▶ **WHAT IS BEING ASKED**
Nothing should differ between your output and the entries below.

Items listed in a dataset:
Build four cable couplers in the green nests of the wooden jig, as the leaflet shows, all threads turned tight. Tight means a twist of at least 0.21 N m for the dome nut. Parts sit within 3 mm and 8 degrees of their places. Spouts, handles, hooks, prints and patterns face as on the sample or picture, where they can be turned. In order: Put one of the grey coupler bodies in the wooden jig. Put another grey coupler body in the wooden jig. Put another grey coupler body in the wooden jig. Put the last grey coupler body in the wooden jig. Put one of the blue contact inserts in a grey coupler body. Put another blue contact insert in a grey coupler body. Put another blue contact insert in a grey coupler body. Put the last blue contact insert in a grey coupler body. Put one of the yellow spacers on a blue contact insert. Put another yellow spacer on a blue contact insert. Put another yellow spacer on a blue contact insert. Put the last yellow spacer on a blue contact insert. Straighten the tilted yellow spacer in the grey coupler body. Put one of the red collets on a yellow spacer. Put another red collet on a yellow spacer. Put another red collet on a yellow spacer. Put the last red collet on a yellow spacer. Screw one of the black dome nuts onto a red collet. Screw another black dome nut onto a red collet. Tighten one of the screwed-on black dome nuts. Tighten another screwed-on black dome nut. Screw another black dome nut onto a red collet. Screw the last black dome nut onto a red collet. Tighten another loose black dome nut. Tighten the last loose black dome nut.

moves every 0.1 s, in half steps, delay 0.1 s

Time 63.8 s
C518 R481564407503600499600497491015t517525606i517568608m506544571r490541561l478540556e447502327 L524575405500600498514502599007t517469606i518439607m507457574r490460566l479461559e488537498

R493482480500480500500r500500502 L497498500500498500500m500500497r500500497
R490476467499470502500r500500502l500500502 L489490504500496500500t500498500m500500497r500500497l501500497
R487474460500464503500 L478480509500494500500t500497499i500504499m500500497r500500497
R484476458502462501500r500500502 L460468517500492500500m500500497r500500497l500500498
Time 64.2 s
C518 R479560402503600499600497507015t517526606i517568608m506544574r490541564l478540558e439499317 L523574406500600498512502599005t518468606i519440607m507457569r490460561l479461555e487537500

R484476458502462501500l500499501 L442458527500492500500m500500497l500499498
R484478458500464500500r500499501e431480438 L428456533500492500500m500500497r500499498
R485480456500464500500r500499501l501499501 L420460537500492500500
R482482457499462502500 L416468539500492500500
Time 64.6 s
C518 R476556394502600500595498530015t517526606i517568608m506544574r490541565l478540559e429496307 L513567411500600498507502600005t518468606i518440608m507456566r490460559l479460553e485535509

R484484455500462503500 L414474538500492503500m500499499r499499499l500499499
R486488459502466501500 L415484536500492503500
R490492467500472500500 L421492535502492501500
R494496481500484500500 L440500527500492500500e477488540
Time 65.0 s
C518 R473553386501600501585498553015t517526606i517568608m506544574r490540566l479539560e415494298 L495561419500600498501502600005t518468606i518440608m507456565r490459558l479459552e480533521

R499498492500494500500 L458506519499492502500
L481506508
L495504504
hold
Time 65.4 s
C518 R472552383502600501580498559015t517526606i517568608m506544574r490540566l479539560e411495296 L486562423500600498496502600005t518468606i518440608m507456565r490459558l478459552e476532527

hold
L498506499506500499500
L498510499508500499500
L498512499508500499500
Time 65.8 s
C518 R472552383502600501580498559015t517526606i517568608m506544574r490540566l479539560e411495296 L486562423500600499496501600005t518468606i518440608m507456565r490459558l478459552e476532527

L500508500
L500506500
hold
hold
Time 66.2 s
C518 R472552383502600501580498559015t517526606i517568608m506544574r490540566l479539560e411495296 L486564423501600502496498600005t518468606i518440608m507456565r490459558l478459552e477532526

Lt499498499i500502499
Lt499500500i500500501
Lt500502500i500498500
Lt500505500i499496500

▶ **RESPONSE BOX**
Build four cable couplers in the green nests of the wooden jig, as the leaflet shows, all threads turned tight. Tight means a twist of at least 0.21 N m for the dome nut. Parts sit within 3 mm and 8 degrees of their places. Spouts, handles, hooks, prints and patterns face as on the sample or picture, where they can be turned. In order: Put one of the grey coupler bodies in the wooden jig. Put another grey coupler body in the wooden jig. Put another grey coupler body in the wooden jig. Put the last grey coupler body in the wooden jig. Put one of the blue contact inserts in a grey coupler body. Put another blue contact insert in a grey coupler body. Put another blue contact insert in a grey coupler body. Put the last blue contact insert in a grey coupler body. Put one of the yellow spacers on a blue contact insert. Put another yellow spacer on a blue contact insert. Put another yellow spacer on a blue contact insert. Put the last yellow spacer on a blue contact insert. Straighten the tilted yellow spacer in the grey coupler body. Put one of the red collets on a yellow spacer. Put another red collet on a yellow spacer. Put another red collet on a yellow spacer. Put the last red collet on a yellow spacer. Screw one of the black dome nuts onto a red collet. Screw another black dome nut onto a red collet. Tighten one of the screwed-on black dome nuts. Tighten another screwed-on black dome nut. Screw another black dome nut onto a red collet. Screw the last black dome nut onto a red collet. Tighten another loose black dome nut. Tighten the last loose black dome nut.

moves every 0.1 s, in half steps, delay 0.1 s

Time 63.8 s
C518 R481564407503600499600497491015t517525606i517568608m506544571r490541561l478540556e447502327 L524575405500600498514502599007t517469606i518439607m507457574r490460566l479461559e488537498

R493482480500480500500r500500502 L497498500500498500500m500500497r500500497
R490476467499470502500r500500502l500500502 L489490504500496500500t500498500m500500497r500500497l501500497
R487474460500464503500 L478480509500494500500t500497499i500504499m500500497r500500497
R484476458502462501500r500500502 L460468517500492500500m500500497r500500497l500500498
Time 64.2 s
C518 R479560402503600499600497507015t517526606i517568608m506544574r490541564l478540558e439499317 L523574406500600498512502599005t518468606i519440607m507457569r490460561l479461555e487537500

R484476458502462501500l500499501 L442458527500492500500m500500497l500499498
R484478458500464500500r500499501e431480438 L428456533500492500500m500500497r500499498
R485480456500464500500r500499501l501499501 L420460537500492500500
R482482457499462502500 L416468539500492500500
Time 64.6 s
C518 R476556394502600500595498530015t517526606i517568608m506544574r490541565l478540559e429496307 L513567411500600498507502600005t518468606i518440608m507456566r490460559l479460553e485535509

R484484455500462503500 L414474538500492503500m500499499r499499499l500499499
R486488459502466501500 L415484536500492503500
R490492467500472500500 L421492535502492501500
R494496481500484500500 L440500527500492500500e477488540
Time 65.0 s
C518 R473553386501600501585498553015t517526606i517568608m506544574r490540566l479539560e415494298 L495561419500600498501502600005t518468606i518440608m507456565r490459558l479459552e480533521

R499498492500494500500 L458506519499492502500
L481506508
L495504504
hold
Time 65.4 s
C518 R472552383502600501580498559015t517526606i517568608m506544574r490540566l479539560e411495296 L486562423500600498496502600005t518468606i518440608m507456565r490459558l478459552e476532527

hold
L498506499506500499500
L498510499508500499500
L498512499508500499500
Time 65.8 s
C518 R472552383502600501580498559015t517526606i517568608m506544574r490540566l479539560e411495296 L486562423500600499496501600005t518468606i518440608m507456565r490459558l478459552e476532527

L500508500
L500506500
hold
hold
Time 66.2 s
C518 R472552383502600501580498559015t517526606i517568608m506544574r490540566l479539560e411495296 L486564423501600502496498600005t518468606i518440608m507456565r490459558l478459552e477532526

Lt499498499i500502499
Lt499500500i500500501
Lt500502500i500498500
Lt500505500i499496500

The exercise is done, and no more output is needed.